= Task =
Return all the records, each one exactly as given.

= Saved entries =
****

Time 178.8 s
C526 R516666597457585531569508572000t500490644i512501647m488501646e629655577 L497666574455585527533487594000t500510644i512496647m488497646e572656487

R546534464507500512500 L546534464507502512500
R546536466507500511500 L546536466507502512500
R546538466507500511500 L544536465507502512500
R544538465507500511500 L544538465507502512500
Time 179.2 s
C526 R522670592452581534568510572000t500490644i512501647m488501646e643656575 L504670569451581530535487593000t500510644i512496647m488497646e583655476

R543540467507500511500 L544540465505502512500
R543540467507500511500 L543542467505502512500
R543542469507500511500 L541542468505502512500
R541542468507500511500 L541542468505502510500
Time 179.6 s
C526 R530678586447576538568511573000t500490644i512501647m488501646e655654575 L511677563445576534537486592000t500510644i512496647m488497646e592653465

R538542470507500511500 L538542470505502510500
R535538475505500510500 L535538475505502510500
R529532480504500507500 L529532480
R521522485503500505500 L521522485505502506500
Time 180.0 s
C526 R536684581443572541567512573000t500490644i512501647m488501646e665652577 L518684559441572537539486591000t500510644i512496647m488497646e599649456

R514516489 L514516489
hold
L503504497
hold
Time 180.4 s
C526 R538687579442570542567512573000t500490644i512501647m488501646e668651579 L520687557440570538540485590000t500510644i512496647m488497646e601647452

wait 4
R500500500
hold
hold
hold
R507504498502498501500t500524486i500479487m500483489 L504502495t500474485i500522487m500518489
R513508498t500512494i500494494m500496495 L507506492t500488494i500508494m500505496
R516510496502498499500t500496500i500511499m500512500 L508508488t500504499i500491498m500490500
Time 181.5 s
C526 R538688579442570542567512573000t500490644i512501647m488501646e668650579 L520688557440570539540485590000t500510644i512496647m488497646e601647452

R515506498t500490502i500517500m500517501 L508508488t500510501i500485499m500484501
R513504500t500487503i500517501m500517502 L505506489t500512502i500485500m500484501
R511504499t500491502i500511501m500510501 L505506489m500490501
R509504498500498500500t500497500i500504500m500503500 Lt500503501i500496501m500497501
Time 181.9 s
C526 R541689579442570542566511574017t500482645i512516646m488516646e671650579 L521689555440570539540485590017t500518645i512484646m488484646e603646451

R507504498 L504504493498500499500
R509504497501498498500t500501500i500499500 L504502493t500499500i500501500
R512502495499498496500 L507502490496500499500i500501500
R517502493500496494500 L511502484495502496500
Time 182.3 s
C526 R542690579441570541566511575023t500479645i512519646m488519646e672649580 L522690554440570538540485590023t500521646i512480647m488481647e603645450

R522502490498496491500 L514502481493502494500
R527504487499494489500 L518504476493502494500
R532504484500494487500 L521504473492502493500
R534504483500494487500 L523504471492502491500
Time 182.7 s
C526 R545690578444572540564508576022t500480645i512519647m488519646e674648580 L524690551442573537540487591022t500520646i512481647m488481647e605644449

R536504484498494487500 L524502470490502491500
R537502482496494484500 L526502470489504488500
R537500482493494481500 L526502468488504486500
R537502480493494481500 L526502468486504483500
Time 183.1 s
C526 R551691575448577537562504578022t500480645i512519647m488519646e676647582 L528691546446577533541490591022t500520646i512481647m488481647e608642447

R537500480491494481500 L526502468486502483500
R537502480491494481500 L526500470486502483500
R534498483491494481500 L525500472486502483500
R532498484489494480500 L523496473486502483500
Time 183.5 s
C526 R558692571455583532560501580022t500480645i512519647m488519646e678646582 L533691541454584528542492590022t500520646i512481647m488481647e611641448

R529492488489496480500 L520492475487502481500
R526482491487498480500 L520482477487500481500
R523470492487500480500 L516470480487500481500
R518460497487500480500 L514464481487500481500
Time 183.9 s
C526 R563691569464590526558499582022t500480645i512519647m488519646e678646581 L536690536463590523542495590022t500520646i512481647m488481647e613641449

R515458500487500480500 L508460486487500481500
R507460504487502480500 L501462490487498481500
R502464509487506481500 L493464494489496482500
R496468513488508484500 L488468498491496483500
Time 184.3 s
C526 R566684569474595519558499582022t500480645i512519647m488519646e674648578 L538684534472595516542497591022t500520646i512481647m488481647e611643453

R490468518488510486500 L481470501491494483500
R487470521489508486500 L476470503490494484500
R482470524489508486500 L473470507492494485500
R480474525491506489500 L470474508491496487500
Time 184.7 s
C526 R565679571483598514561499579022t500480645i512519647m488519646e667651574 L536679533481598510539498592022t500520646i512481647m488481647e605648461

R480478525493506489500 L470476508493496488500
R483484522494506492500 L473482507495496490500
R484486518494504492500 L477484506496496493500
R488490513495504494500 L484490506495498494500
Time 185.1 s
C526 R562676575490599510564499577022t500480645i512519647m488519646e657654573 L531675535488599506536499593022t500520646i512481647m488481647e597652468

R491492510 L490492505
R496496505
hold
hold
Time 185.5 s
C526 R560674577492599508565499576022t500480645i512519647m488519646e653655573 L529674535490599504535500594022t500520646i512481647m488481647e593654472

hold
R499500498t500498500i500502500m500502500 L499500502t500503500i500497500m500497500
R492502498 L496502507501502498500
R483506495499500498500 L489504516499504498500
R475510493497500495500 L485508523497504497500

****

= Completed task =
Time 178.8 s
C526 R516666597457585531569508572000t500490644i512501647m488501646e629655577 L497666574455585527533487594000t500510644i512496647m488497646e572656487

R546534464507500512500 L546534464507502512500
R546536466507500511500 L546536466507502512500
R546538466507500511500 L544536465507502512500
R544538465507500511500 L544538465507502512500
Time 179.2 s
C526 R522670592452581534568510572000t500490644i512501647m488501646e643656575 L504670569451581530535487593000t500510644i512496647m488497646e583655476

R543540467507500511500 L544540465505502512500
R543540467507500511500 L543542467505502512500
R543542469507500511500 L541542468505502512500
R541542468507500511500 L541542468505502510500
Time 179.6 s
C526 R530678586447576538568511573000t500490644i512501647m488501646e655654575 L511677563445576534537486592000t500510644i512496647m488497646e592653465

R538542470507500511500 L538542470505502510500
R535538475505500510500 L535538475505502510500
R529532480504500507500 L529532480
R521522485503500505500 L521522485505502506500
Time 180.0 s
C526 R536684581443572541567512573000t500490644i512501647m488501646e665652577 L518684559441572537539486591000t500510644i512496647m488497646e599649456

R514516489 L514516489
hold
L503504497
hold
Time 180.4 s
C526 R538687579442570542567512573000t500490644i512501647m488501646e668651579 L520687557440570538540485590000t500510644i512496647m488497646e601647452

wait 4
R500500500
hold
hold
hold
R507504498502498501500t500524486i500479487m500483489 L504502495t500474485i500522487m500518489
R513508498t500512494i500494494m500496495 L507506492t500488494i500508494m500505496
R516510496502498499500t500496500i500511499m500512500 L508508488t500504499i500491498m500490500
Time 181.5 s
C526 R538688579442570542567512573000t500490644i512501647m488501646e668650579 L520688557440570539540485590000t500510644i512496647m488497646e601647452

R515506498t500490502i500517500m500517501 L508508488t500510501i500485499m500484501
R513504500t500487503i500517501m500517502 L505506489t500512502i500485500m500484501
R511504499t500491502i500511501m500510501 L505506489m500490501
R509504498500498500500t500497500i500504500m500503500 Lt500503501i500496501m500497501
Time 181.9 s
C526 R541689579442570542566511574017t500482645i512516646m488516646e671650579 L521689555440570539540485590017t500518645i512484646m488484646e603646451

R507504498 L504504493498500499500
R509504497501498498500t500501500i500499500 L504502493t500499500i500501500
R512502495499498496500 L507502490496500499500i500501500
R517502493500496494500 L511502484495502496500
Time 182.3 s
C526 R542690579441570541566511575023t500479645i512519646m488519646e672649580 L522690554440570538540485590023t500521646i512480647m488481647e603645450

R522502490498496491500 L514502481493502494500
R527504487499494489500 L518504476493502494500
R532504484500494487500 L521504473492502493500
R534504483500494487500 L523504471492502491500
Time 182.7 s
C526 R545690578444572540564508576022t500480645i512519647m488519646e674648580 L524690551442573537540487591022t500520646i512481647m488481647e605644449

R536504484498494487500 L524502470490502491500
R537502482496494484500 L526502470489504488500
R537500482493494481500 L526502468488504486500
R537502480493494481500 L526502468486504483500
Time 183.1 s
C526 R551691575448577537562504578022t500480645i512519647m488519646e676647582 L528691546446577533541490591022t500520646i512481647m488481647e608642447

R537500480491494481500 L526502468486502483500
R537502480491494481500 L526500470486502483500
R534498483491494481500 L525500472486502483500
R532498484489494480500 L523496473486502483500
Time 183.5 s
C526 R558692571455583532560501580022t500480645i512519647m488519646e678646582 L533691541454584528542492590022t500520646i512481647m488481647e611641448

R529492488489496480500 L520492475487502481500
R526482491487498480500 L520482477487500481500
R523470492487500480500 L516470480487500481500
R518460497487500480500 L514464481487500481500
Time 183.9 s
C526 R563691569464590526558499582022t500480645i512519647m488519646e678646581 L536690536463590523542495590022t500520646i512481647m488481647e613641449

R515458500487500480500 L508460486487500481500
R507460504487502480500 L501462490487498481500
R502464509487506481500 L493464494489496482500
R496468513488508484500 L488468498491496483500
Time 184.3 s
C526 R566684569474595519558499582022t500480645i512519647m488519646e674648578 L538684534472595516542497591022t500520646i512481647m488481647e611643453

R490468518488510486500 L481470501491494483500
R487470521489508486500 L476470503490494484500
R482470524489508486500 L473470507492494485500
R480474525491506489500 L470474508491496487500
Time 184.7 s
C526 R565679571483598514561499579022t500480645i512519647m488519646e667651574 L536679533481598510539498592022t500520646i512481647m488481647e605648461

R480478525493506489500 L470476508493496488500
R483484522494506492500 L473482507495496490500
R484486518494504492500 L477484506496496493500
R488490513495504494500 L484490506495498494500
Time 185.1 s
C526 R562676575490599510564499577022t500480645i512519647m488519646e657654573 L531675535488599506536499593022t500520646i512481647m488481647e597652468

R491492510 L490492505
R496496505
hold
hold
Time 185.5 s
C526 R560674577492599508565499576022t500480645i512519647m488519646e653655573 L529674535490599504535500594022t500520646i512481647m488481647e593654472

hold
R499500498t500498500i500502500m500502500 L499500502t500503500i500497500m500497500
R492502498 L496502507501502498500
R483506495499500498500 L489504516499504498500
R475510493497500495500 L485508523497504497500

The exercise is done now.